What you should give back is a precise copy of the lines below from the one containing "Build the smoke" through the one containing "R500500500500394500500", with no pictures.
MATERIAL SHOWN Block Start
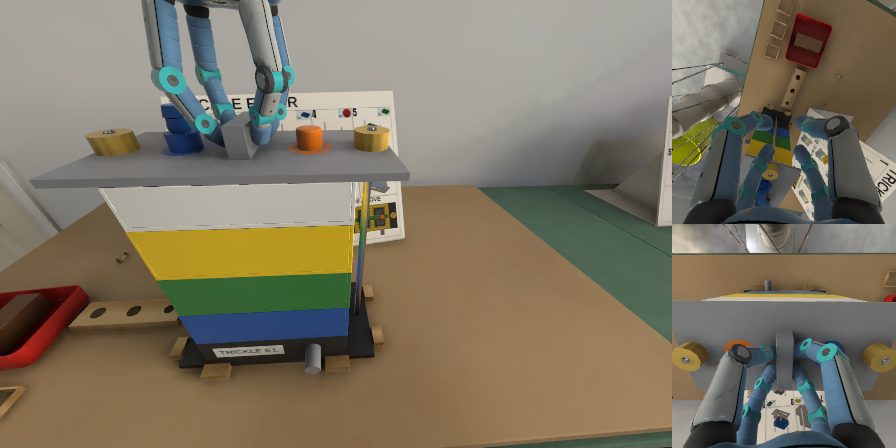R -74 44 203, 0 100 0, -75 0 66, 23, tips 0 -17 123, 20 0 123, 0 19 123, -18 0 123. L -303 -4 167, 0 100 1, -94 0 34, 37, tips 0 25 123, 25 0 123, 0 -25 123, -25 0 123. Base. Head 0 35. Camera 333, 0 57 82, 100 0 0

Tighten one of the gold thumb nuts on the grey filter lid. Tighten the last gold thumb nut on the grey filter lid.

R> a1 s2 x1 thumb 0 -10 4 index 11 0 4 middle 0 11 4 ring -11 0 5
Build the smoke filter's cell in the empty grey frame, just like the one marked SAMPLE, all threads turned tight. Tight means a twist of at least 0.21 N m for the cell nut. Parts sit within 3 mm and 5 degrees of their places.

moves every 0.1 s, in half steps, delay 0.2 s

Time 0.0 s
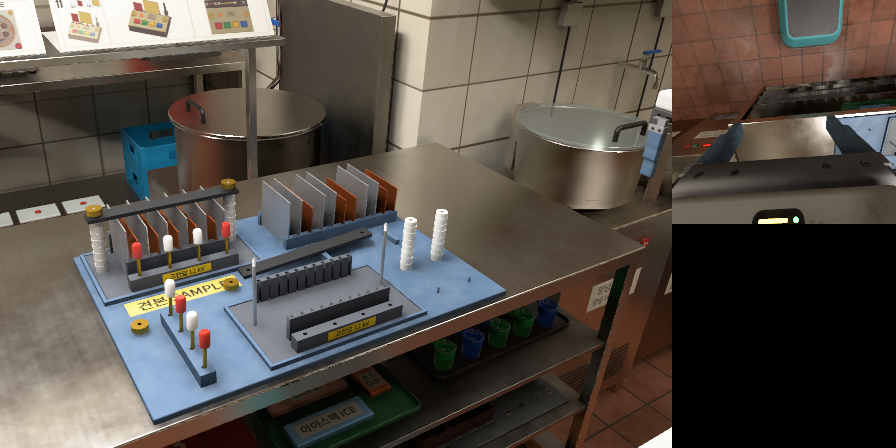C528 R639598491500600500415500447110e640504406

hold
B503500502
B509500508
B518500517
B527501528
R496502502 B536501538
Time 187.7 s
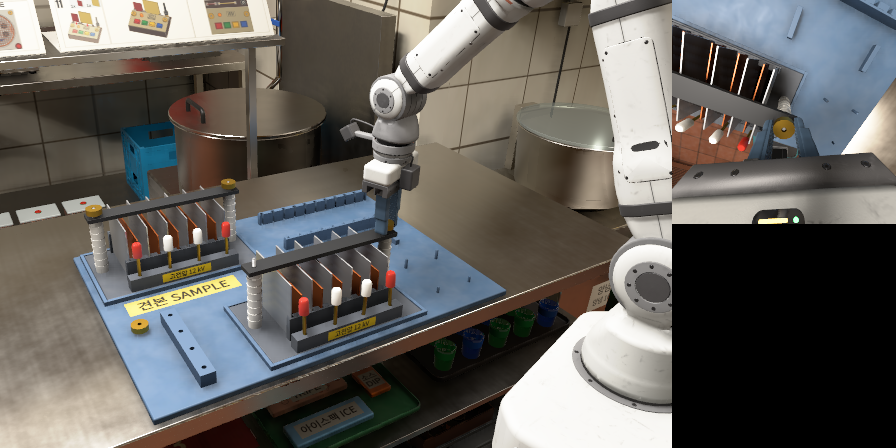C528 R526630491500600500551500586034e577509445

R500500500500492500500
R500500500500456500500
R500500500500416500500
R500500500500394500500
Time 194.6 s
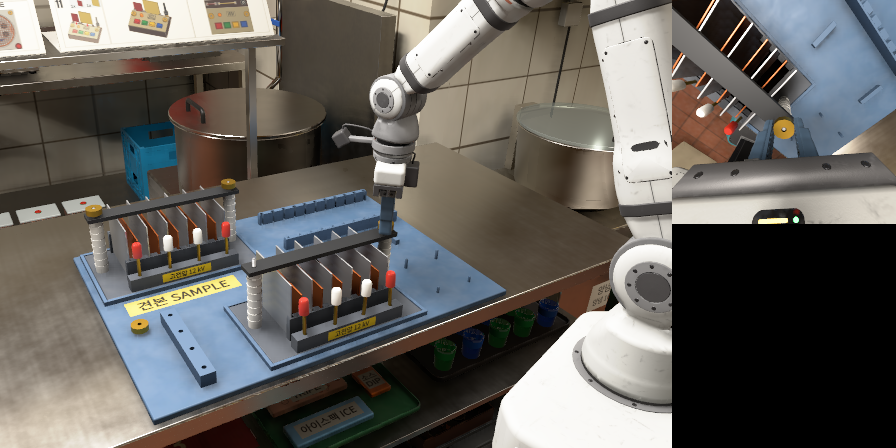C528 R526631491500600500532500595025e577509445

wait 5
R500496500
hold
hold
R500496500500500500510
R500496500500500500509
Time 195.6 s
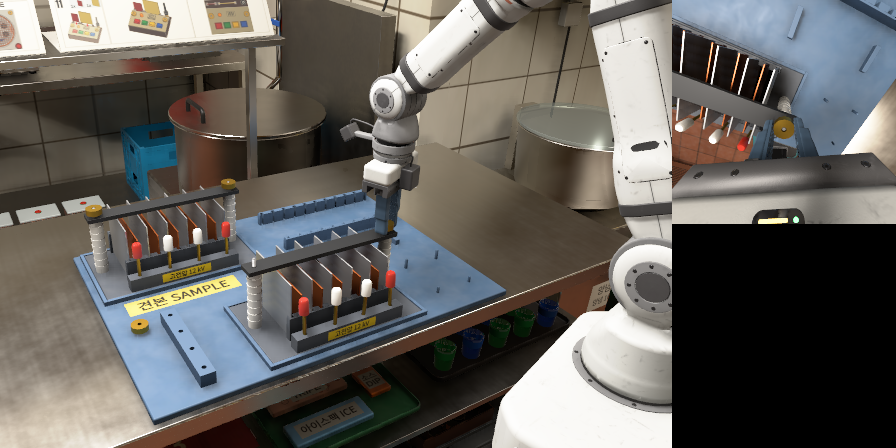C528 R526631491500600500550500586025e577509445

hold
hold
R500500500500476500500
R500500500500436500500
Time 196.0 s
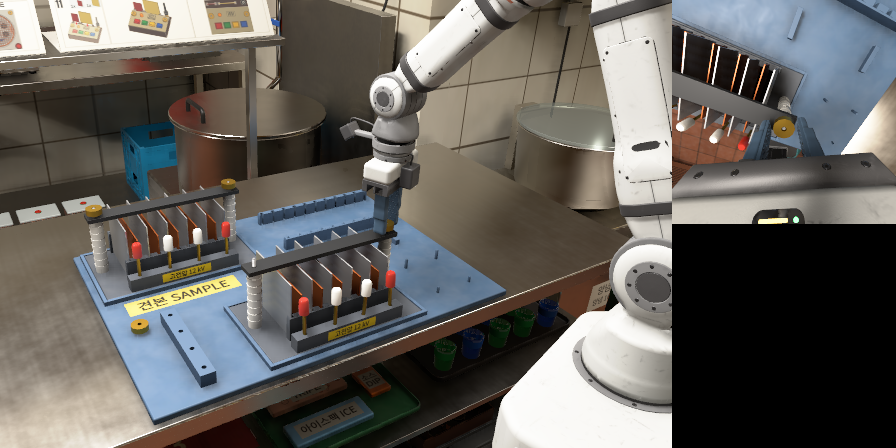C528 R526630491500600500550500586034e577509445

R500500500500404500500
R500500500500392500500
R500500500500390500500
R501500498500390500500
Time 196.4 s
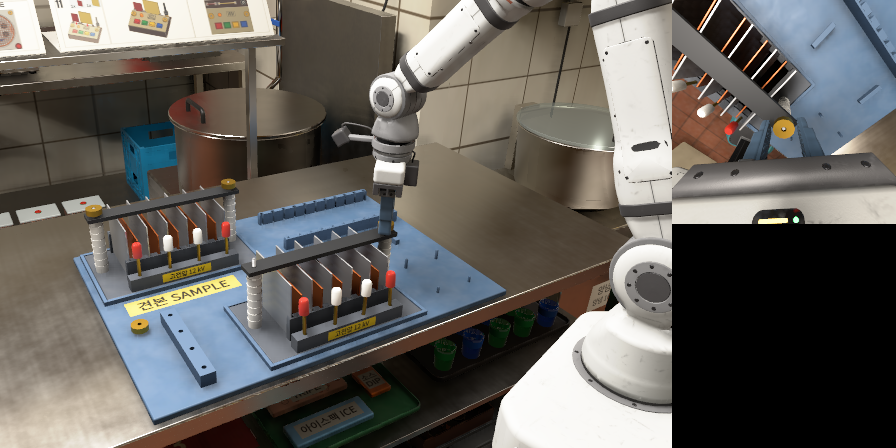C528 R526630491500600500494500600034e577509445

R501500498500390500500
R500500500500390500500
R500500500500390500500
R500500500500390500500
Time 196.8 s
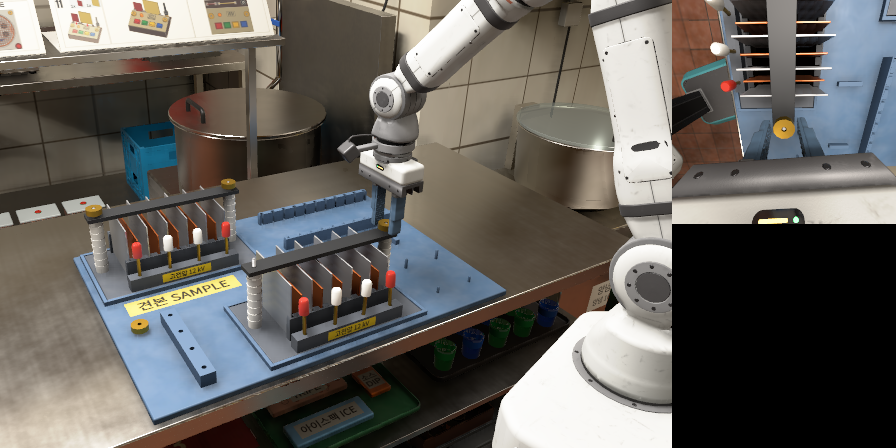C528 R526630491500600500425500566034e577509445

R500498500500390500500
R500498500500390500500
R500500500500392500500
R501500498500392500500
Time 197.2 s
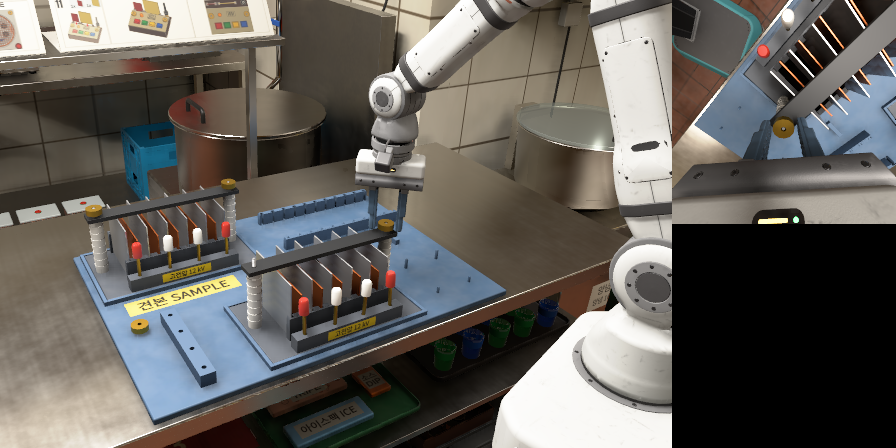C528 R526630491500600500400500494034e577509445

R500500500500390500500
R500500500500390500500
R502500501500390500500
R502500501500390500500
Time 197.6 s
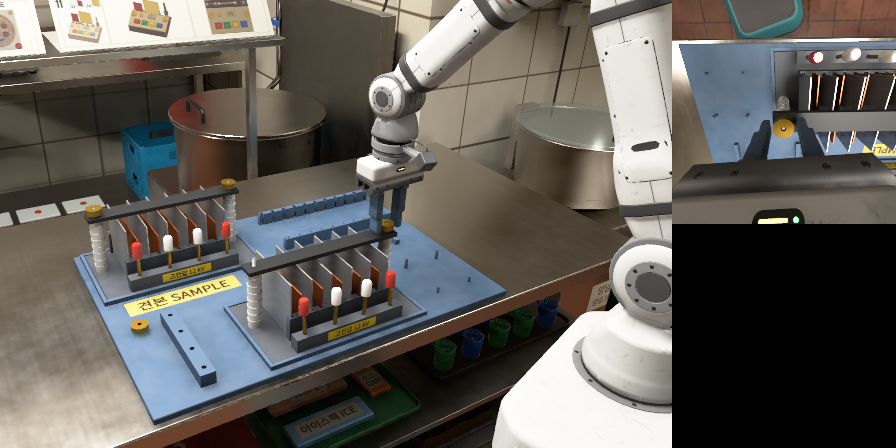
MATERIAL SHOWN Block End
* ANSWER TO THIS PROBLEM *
Build the smoke filter's cell in the empty grey frame, just like the one marked SAMPLE, all threads turned tight. Tight means a twist of at least 0.21 N m for the cell nut. Parts sit within 3 mm and 5 degrees of their places.

moves every 0.1 s, in half steps, delay 0.2 s

Time 0.0 s
C528 R639598491500600500415500447110e640504406

hold
B503500502
B509500508
B518500517
B527501528
R496502502 B536501538
Time 187.7 s
C528 R526630491500600500551500586034e577509445

R500500500500492500500
R500500500500456500500
R500500500500416500500
R500500500500394500500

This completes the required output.